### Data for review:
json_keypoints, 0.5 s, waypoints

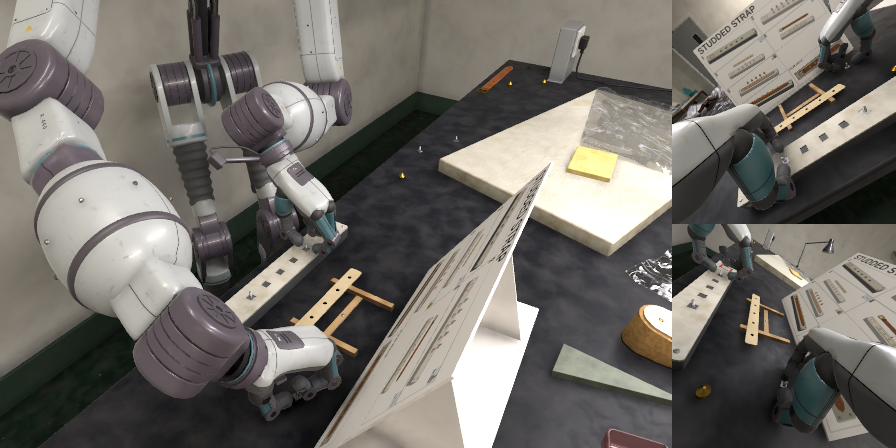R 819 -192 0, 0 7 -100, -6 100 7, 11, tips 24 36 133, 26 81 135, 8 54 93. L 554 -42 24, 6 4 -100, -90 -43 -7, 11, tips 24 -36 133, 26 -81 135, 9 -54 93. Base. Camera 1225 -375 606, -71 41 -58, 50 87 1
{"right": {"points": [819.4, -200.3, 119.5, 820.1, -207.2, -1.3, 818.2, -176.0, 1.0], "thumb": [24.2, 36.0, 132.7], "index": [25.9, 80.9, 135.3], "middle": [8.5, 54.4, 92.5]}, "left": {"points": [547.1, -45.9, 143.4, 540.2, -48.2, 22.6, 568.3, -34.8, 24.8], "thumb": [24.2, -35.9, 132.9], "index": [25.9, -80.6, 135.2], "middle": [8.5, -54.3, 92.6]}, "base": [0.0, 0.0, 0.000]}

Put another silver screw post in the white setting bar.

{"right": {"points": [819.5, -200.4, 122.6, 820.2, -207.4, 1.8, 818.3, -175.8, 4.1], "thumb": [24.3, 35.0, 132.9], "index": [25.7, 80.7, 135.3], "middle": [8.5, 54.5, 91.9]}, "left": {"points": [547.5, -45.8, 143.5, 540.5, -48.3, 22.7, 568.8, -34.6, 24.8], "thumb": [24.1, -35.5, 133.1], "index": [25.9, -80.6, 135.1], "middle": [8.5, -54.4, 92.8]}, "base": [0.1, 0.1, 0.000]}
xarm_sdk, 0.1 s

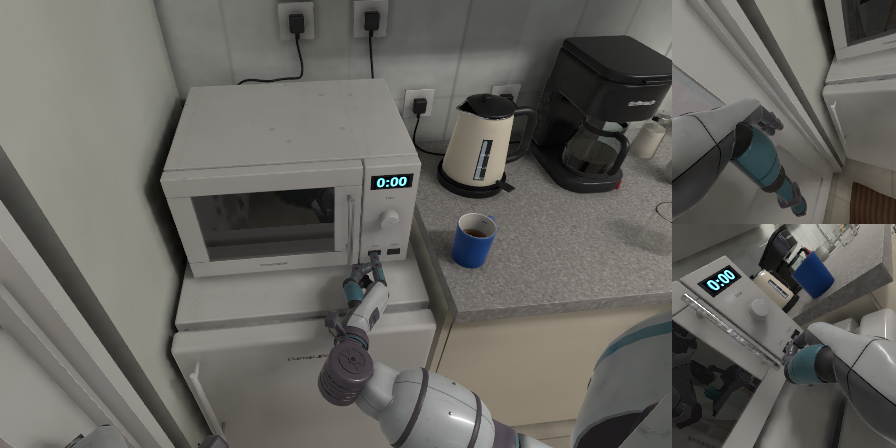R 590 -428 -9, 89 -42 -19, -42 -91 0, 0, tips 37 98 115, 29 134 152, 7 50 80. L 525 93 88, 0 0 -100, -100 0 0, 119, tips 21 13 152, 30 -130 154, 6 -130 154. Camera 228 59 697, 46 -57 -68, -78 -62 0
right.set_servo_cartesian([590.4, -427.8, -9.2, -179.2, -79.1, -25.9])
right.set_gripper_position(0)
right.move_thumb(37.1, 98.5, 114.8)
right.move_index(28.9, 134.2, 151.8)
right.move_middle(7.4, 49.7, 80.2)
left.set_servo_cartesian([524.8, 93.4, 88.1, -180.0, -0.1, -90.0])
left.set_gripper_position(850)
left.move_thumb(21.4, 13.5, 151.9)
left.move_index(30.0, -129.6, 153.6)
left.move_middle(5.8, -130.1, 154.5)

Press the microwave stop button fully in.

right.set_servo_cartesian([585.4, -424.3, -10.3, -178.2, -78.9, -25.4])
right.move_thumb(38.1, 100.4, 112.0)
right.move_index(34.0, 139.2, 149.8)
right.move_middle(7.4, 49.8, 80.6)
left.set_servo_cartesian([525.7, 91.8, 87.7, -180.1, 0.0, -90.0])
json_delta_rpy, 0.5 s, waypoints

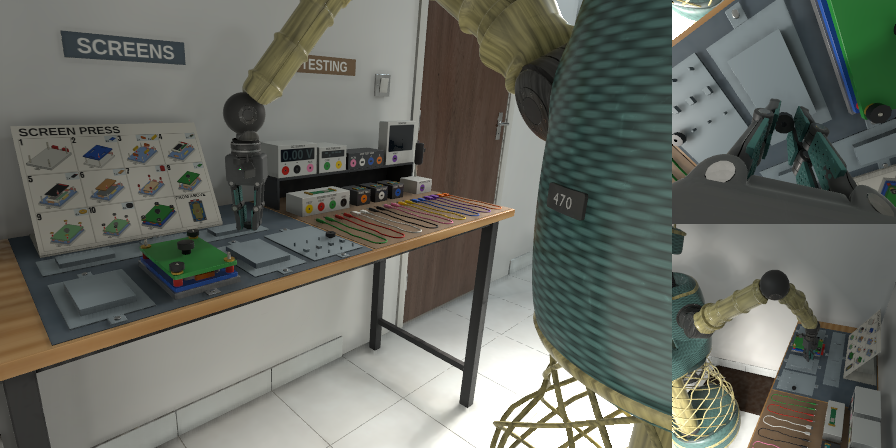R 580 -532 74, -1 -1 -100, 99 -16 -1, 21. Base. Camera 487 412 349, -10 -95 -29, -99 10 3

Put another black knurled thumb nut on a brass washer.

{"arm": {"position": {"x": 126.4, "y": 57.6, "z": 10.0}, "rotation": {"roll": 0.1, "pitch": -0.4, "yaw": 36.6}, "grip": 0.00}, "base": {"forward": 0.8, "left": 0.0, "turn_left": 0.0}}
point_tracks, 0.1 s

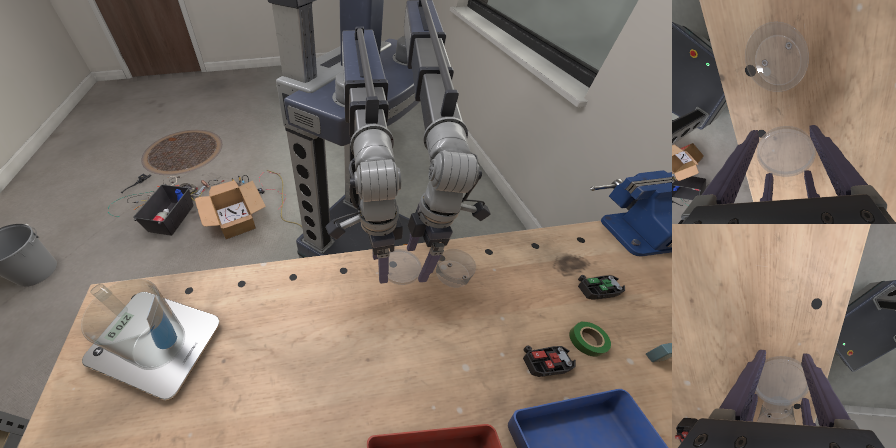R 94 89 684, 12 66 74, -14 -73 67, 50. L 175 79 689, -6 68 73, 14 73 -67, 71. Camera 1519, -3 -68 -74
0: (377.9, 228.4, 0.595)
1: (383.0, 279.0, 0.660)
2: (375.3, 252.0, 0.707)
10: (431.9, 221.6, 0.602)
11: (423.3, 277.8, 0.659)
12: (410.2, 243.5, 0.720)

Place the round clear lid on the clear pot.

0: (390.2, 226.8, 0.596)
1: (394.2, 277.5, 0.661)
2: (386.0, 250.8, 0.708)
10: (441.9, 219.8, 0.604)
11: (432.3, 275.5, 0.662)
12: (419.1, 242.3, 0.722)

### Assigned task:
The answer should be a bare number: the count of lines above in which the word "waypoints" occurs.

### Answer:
2